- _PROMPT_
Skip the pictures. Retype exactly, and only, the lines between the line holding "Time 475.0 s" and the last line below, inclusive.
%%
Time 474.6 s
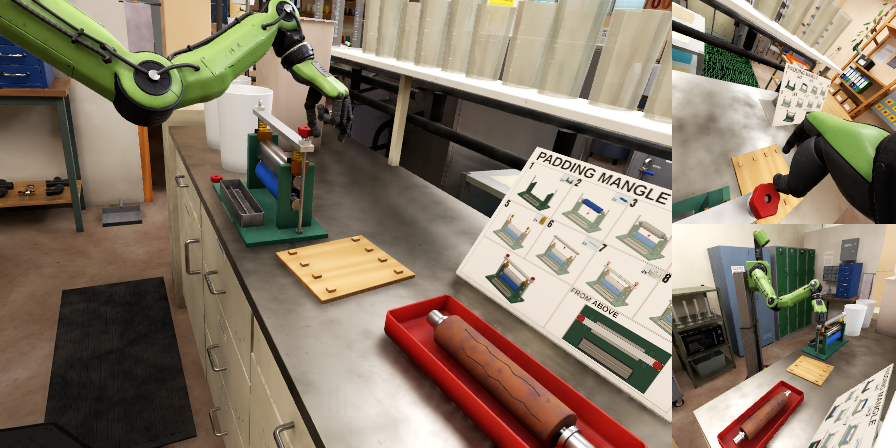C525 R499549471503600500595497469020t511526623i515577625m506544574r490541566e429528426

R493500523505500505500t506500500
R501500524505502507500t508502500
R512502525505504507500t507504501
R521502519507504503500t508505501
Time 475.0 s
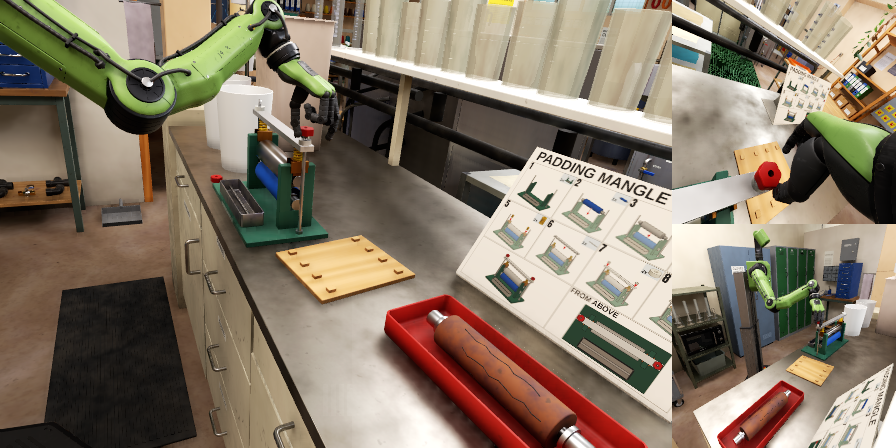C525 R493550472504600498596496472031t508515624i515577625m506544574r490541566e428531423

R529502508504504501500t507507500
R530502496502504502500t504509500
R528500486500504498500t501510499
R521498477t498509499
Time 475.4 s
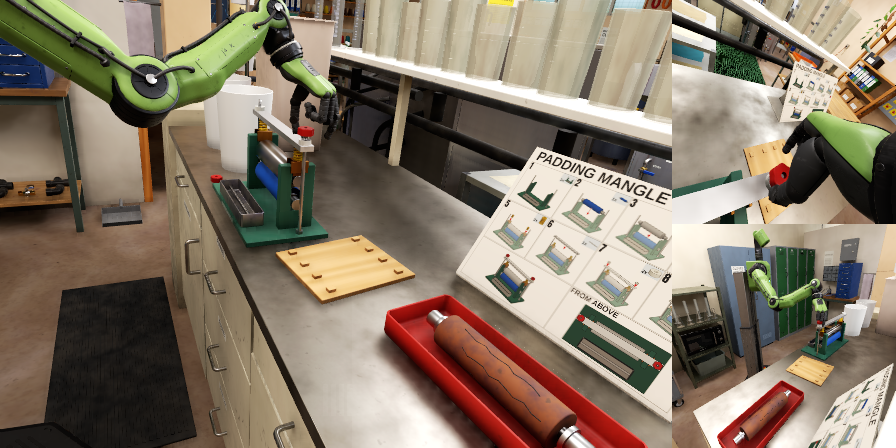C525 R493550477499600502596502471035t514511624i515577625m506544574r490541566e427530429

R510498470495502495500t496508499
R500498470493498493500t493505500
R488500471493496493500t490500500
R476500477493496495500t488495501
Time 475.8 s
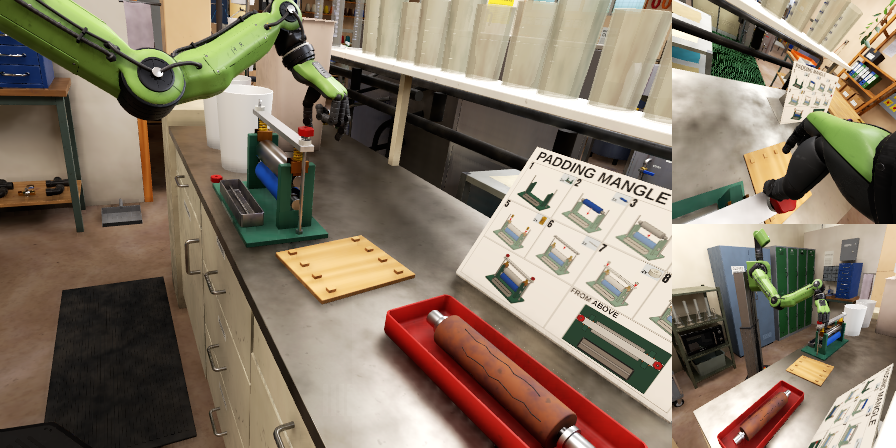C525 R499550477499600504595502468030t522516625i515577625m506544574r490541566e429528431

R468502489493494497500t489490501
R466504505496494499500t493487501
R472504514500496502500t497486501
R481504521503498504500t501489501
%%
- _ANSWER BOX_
Time 475.0 s
C525 R493550472504600498596496472031t508515624i515577625m506544574r490541566e428531423

R529502508504504501500t507507500
R530502496502504502500t504509500
R528500486500504498500t501510499
R521498477t498509499
Time 475.4 s
C525 R493550477499600502596502471035t514511624i515577625m506544574r490541566e427530429

R510498470495502495500t496508499
R500498470493498493500t493505500
R488500471493496493500t490500500
R476500477493496495500t488495501
Time 475.8 s
C525 R499550477499600504595502468030t522516625i515577625m506544574r490541566e429528431

R468502489493494497500t489490501
R466504505496494499500t493487501
R472504514500496502500t497486501
R481504521503498504500t501489501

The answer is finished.